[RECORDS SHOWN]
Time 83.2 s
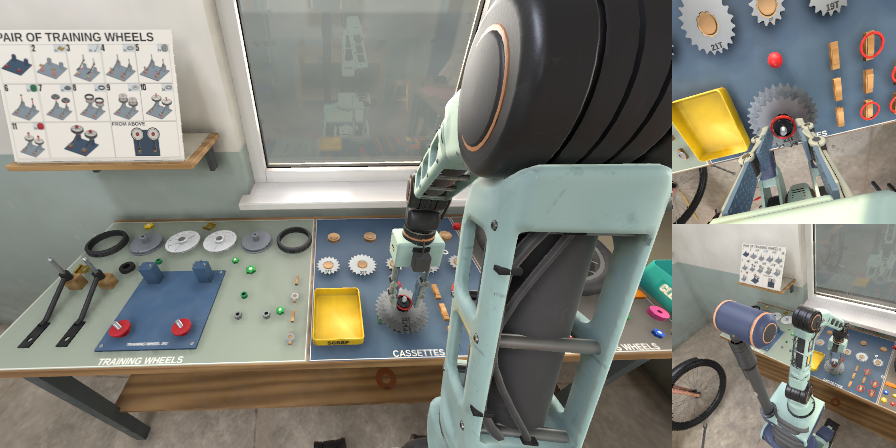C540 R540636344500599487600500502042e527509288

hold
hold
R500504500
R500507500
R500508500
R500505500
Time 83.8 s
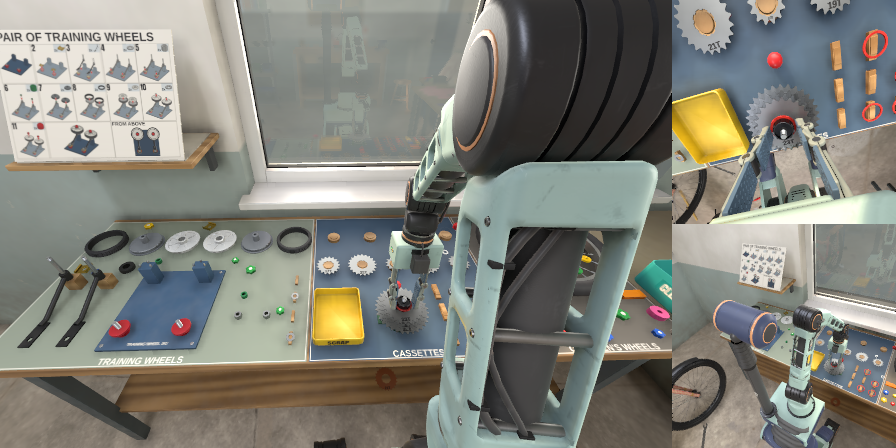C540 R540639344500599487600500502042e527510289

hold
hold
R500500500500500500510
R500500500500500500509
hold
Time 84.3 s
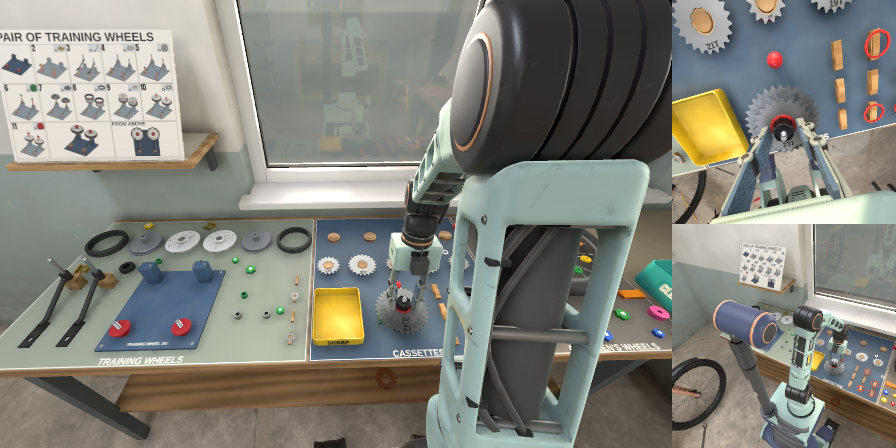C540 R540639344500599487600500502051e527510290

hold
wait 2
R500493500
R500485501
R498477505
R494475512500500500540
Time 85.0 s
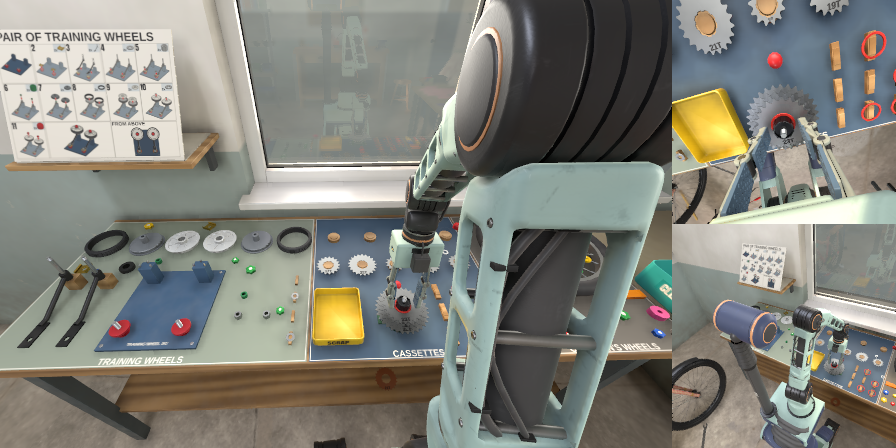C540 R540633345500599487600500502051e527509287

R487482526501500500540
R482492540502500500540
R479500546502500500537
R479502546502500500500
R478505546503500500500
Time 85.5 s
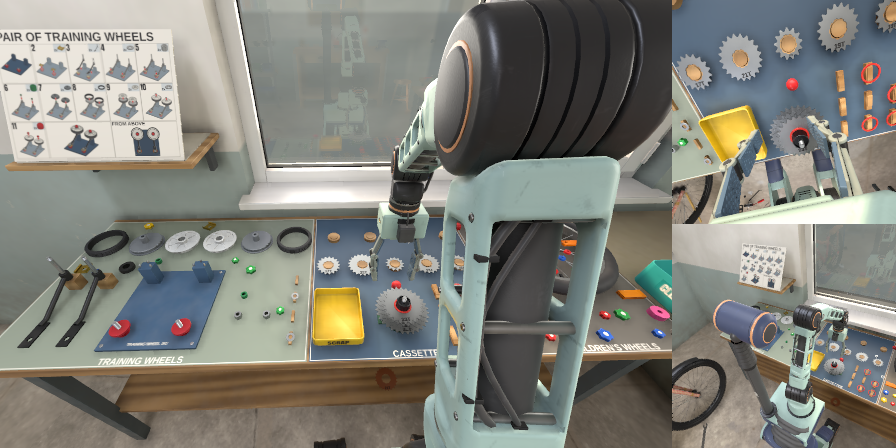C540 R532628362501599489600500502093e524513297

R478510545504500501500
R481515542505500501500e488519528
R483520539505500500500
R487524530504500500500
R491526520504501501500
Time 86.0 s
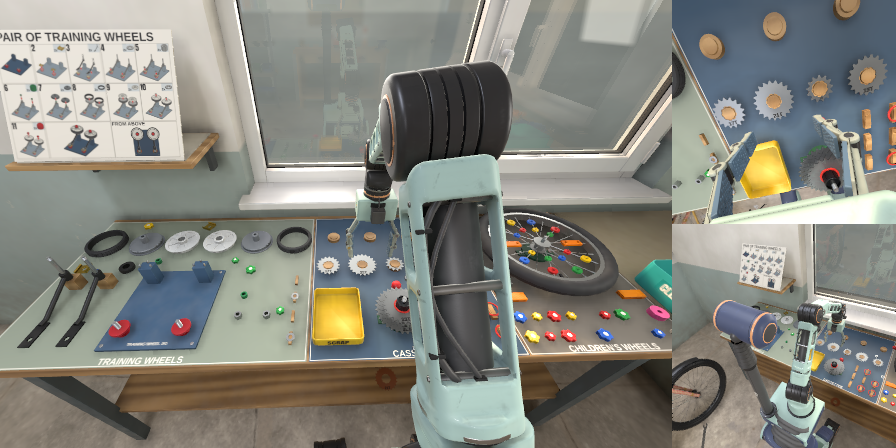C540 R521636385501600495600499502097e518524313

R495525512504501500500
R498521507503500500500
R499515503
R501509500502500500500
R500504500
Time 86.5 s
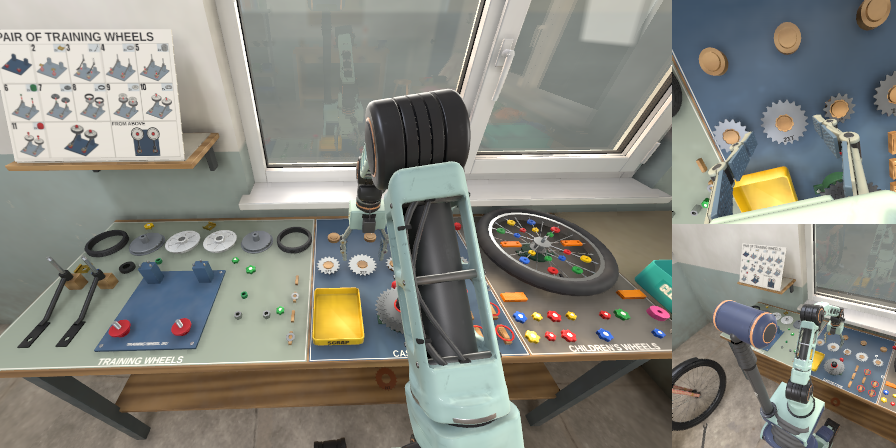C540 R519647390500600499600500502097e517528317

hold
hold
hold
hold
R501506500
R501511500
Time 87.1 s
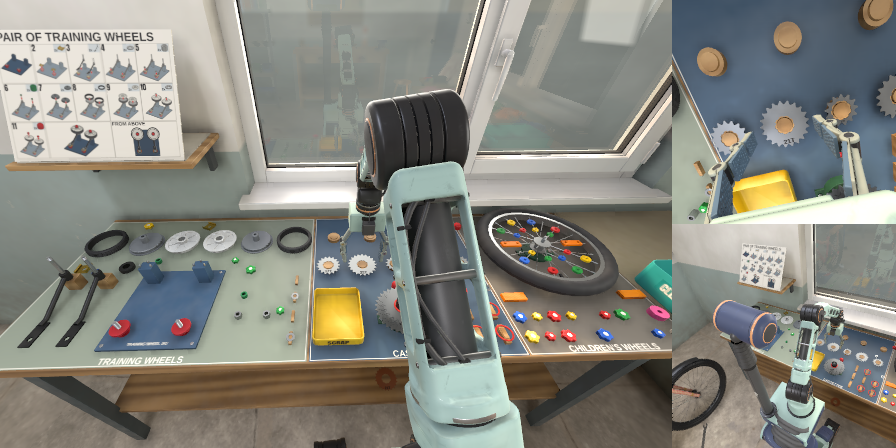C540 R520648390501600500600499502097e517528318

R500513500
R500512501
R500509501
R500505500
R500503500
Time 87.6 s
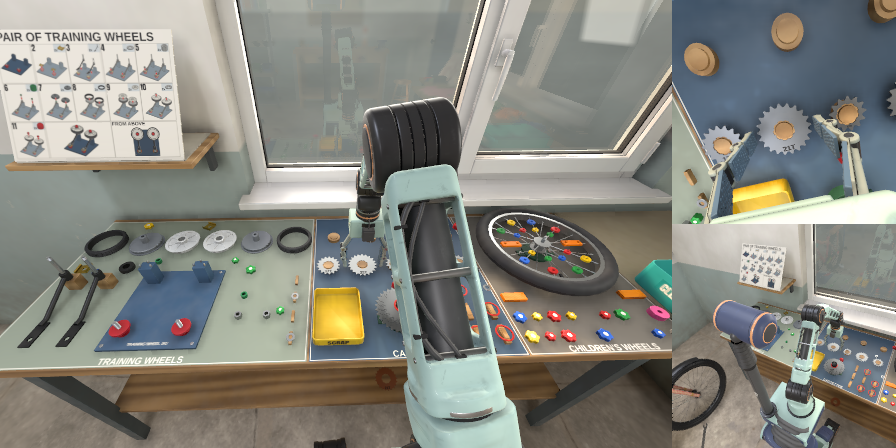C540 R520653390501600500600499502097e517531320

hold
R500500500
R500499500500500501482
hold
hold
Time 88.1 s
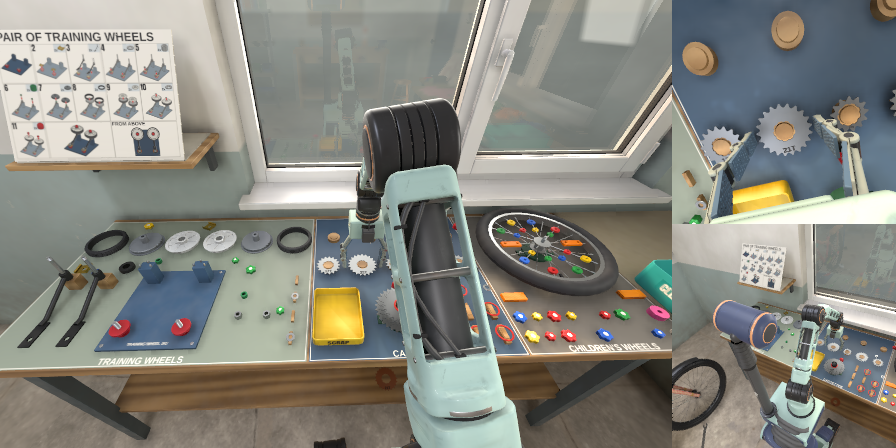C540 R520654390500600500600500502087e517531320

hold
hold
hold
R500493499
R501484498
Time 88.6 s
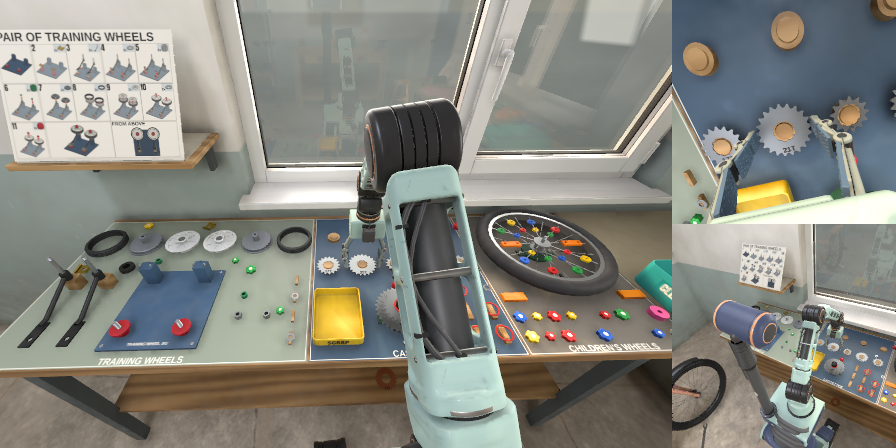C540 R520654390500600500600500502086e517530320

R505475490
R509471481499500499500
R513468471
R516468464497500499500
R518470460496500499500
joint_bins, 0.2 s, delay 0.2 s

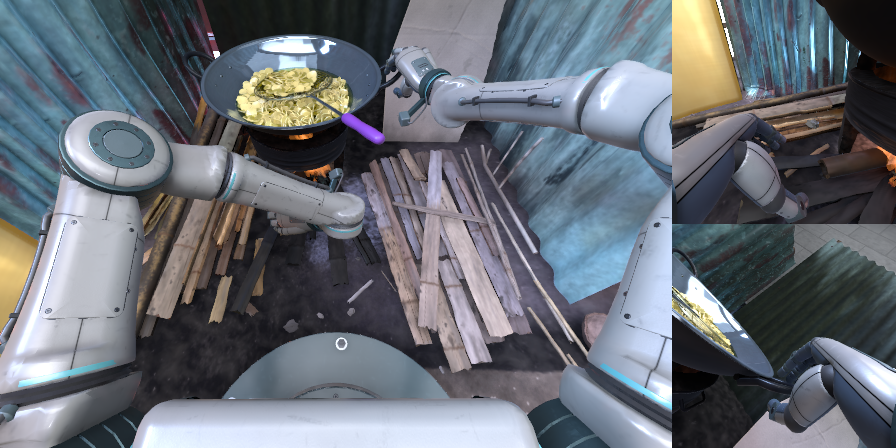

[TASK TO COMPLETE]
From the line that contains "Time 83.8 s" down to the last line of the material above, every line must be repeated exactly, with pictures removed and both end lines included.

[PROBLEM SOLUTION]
Time 83.8 s
C540 R540639344500599487600500502042e527510289

hold
hold
R500500500500500500510
R500500500500500500509
hold
Time 84.3 s
C540 R540639344500599487600500502051e527510290

hold
wait 2
R500493500
R500485501
R498477505
R494475512500500500540
Time 85.0 s
C540 R540633345500599487600500502051e527509287

R487482526501500500540
R482492540502500500540
R479500546502500500537
R479502546502500500500
R478505546503500500500
Time 85.5 s
C540 R532628362501599489600500502093e524513297

R478510545504500501500
R481515542505500501500e488519528
R483520539505500500500
R487524530504500500500
R491526520504501501500
Time 86.0 s
C540 R521636385501600495600499502097e518524313

R495525512504501500500
R498521507503500500500
R499515503
R501509500502500500500
R500504500
Time 86.5 s
C540 R519647390500600499600500502097e517528317

hold
hold
hold
hold
R501506500
R501511500
Time 87.1 s
C540 R520648390501600500600499502097e517528318

R500513500
R500512501
R500509501
R500505500
R500503500
Time 87.6 s
C540 R520653390501600500600499502097e517531320

hold
R500500500
R500499500500500501482
hold
hold
Time 88.1 s
C540 R520654390500600500600500502087e517531320

hold
hold
hold
R500493499
R501484498
Time 88.6 s
C540 R520654390500600500600500502086e517530320

R505475490
R509471481499500499500
R513468471
R516468464497500499500
R518470460496500499500
joint_bins, 0.2 s, delay 0.2 s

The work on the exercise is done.